Fasting is an essential component of the faith for any Muslim and the third pillar of Islam. The Quran states that Allah does not like those who waste by extravagance, O Children of Adam! Take your adornment (by wearing your clean clothes), while praying and going round (the Tawâf of) the Kabah, and eat and drink but waste not by extravagance, certainly He (Allah) likes not Al Musrifûn (those who waste by extravagance) — AlAraf, 31.

On the contrary, Ramadan in many ways is becoming a month of over-sonsumption, especially of food products! Thus, it is important not to waste food during iftar. Adopting an eco-friendly lifestyle during the month is not only a social and environmental responsibility, but a religious duty.

Besides, it is important to conserve water and electricity and change shopping habits by buying products which are eco-friendly. Reduce your carbon footprint and use a car pool if possible, reuse products, recycle, and reduce the use of plastic bags and products.

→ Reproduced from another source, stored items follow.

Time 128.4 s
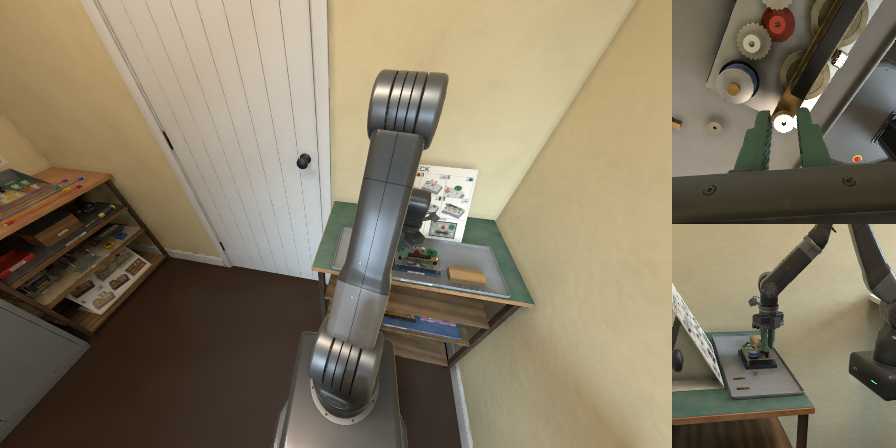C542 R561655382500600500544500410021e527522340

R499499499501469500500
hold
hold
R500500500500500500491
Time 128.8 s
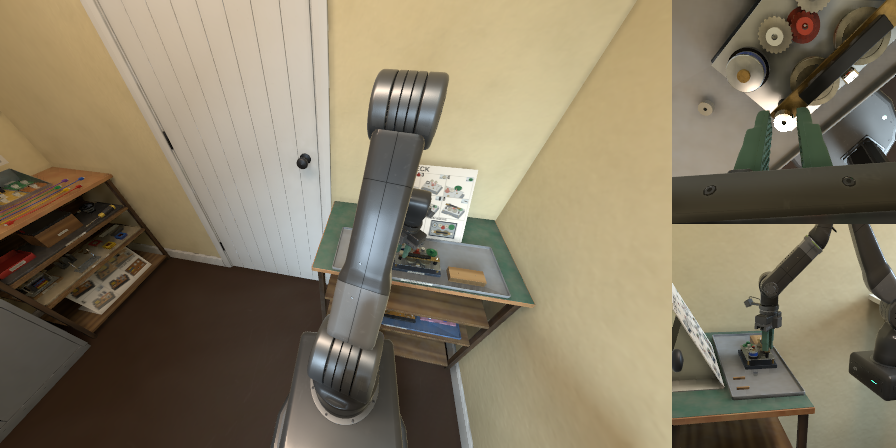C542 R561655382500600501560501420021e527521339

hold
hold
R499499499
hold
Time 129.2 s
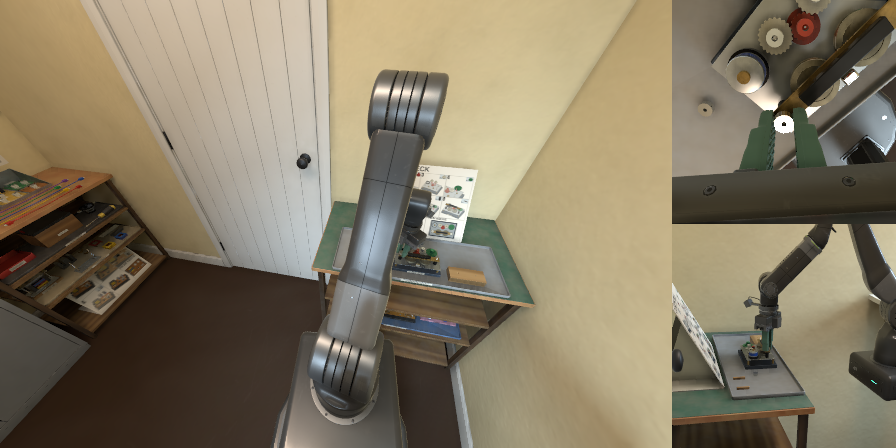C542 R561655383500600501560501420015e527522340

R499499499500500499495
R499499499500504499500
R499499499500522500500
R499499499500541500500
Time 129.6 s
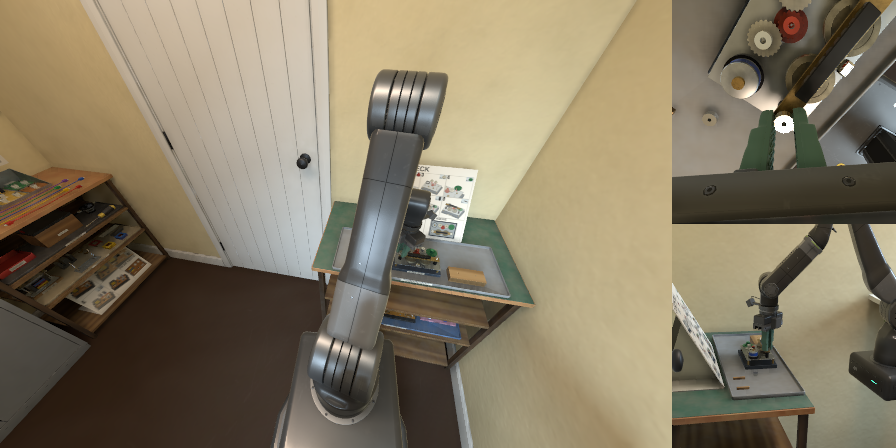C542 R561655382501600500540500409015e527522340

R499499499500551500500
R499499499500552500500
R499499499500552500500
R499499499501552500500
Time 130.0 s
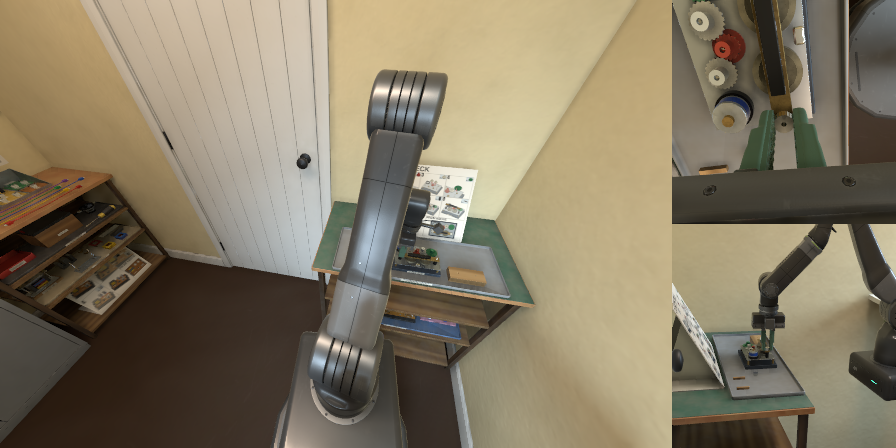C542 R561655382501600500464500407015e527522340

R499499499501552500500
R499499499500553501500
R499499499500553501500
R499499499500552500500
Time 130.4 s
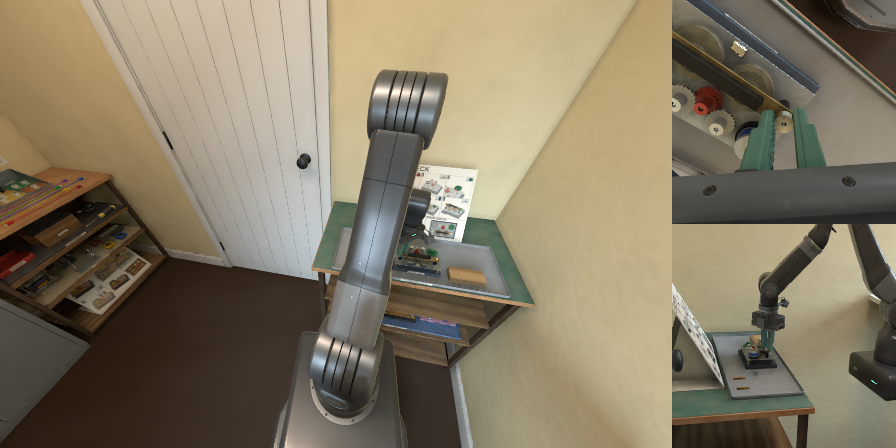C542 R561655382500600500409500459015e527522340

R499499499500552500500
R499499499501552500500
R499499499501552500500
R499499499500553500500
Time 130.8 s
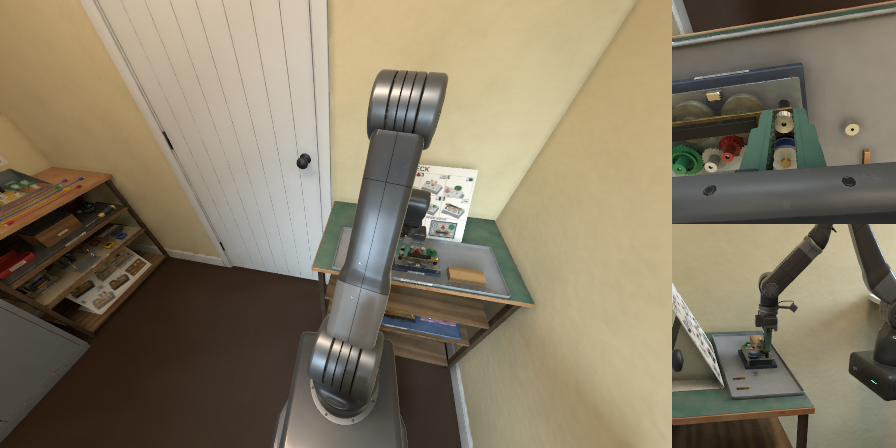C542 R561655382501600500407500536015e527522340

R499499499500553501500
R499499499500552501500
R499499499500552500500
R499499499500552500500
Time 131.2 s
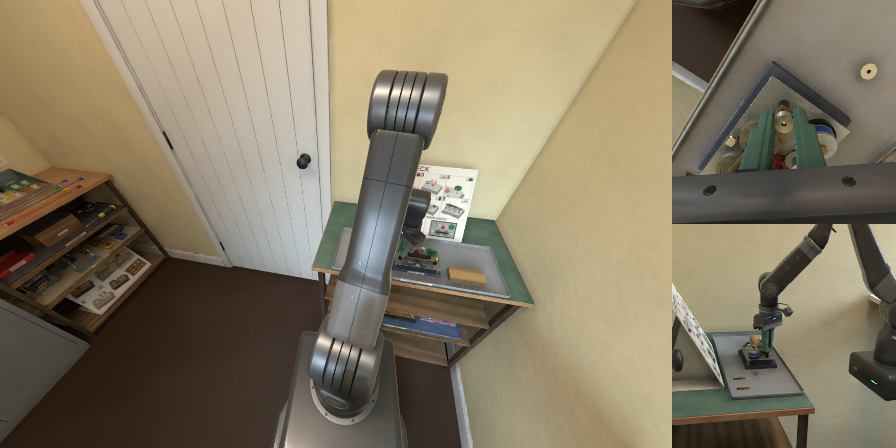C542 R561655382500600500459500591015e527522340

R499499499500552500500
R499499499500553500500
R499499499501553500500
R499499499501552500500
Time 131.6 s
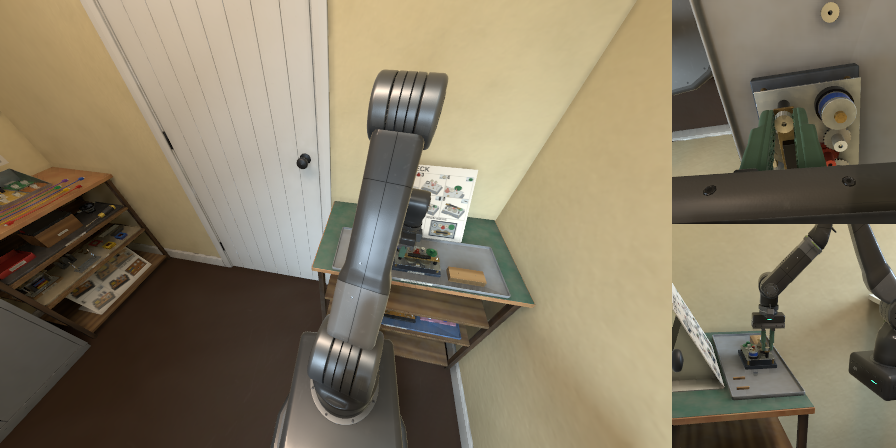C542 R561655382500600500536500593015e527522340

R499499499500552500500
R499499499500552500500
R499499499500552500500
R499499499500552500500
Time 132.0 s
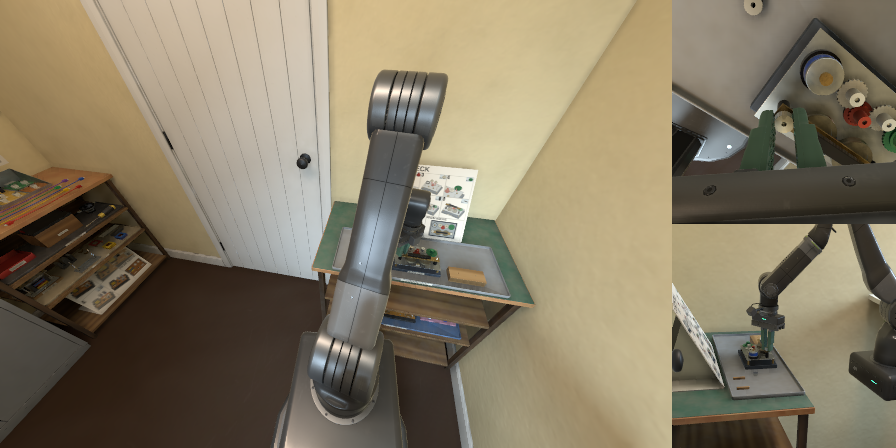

By following an environmentally-conscious lifestyle, we will be able to ensure that the ecological balance created by Allah — And the heaven: He has raised it high, and He has set up the balance — Al Rahman: 7 — is not disturbed and thus we guarantee our mankind sustainability. He has created everything, and has measured it exactly according to its due measurements — Al Furkan: 2.

It is worth mentioning that, the idea of Alzohd or ‘enough’ in Islam seeks that man should live lightly on earth, consume in a responsible way and conserve precious natural resources. This concept was coined recently as ‘degrowth’ which is one of the schools of green economy.

Attitudes must shift towards responsible consumption besides respecting, obeying and applying Islamic teaching. It means achieving financial benefits as well as responsible consumption saves money and extravagance wastes it.


Dr Mohammad Abdel Raouf is an independent environmental researcher.